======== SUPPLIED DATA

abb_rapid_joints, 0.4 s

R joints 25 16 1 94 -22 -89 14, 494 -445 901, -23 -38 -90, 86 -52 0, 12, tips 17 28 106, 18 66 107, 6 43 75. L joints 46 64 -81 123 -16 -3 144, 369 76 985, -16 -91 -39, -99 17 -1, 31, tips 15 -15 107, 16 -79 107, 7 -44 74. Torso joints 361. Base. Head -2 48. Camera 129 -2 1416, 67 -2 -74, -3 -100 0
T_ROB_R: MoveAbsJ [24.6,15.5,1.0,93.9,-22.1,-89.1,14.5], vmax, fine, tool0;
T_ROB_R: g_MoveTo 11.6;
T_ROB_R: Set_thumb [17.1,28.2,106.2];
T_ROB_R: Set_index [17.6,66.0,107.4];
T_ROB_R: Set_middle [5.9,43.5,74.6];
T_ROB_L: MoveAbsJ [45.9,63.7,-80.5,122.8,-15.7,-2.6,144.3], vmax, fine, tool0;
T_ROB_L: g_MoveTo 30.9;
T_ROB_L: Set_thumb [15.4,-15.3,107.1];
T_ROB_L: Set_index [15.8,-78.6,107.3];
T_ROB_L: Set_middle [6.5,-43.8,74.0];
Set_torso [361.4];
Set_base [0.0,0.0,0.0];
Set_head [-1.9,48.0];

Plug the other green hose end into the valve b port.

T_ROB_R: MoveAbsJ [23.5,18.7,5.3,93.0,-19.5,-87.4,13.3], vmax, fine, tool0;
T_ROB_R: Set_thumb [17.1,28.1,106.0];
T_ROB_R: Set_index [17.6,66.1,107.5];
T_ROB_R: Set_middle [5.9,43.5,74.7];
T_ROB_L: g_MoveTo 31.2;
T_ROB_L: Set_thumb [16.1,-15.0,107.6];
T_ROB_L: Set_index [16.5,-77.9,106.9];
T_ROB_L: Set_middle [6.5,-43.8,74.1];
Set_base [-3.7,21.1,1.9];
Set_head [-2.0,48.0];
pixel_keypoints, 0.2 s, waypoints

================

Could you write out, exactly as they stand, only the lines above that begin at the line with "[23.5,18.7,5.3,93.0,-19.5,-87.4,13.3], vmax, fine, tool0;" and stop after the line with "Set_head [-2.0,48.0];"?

T_ROB_R: MoveAbsJ [23.5,18.7,5.3,93.0,-19.5,-87.4,13.3], vmax, fine, tool0;
T_ROB_R: Set_thumb [17.1,28.1,106.0];
T_ROB_R: Set_index [17.6,66.1,107.5];
T_ROB_R: Set_middle [5.9,43.5,74.7];
T_ROB_L: g_MoveTo 31.2;
T_ROB_L: Set_thumb [16.1,-15.0,107.6];
T_ROB_L: Set_index [16.5,-77.9,106.9];
T_ROB_L: Set_middle [6.5,-43.8,74.1];
Set_base [-3.7,21.1,1.9];
Set_head [-2.0,48.0];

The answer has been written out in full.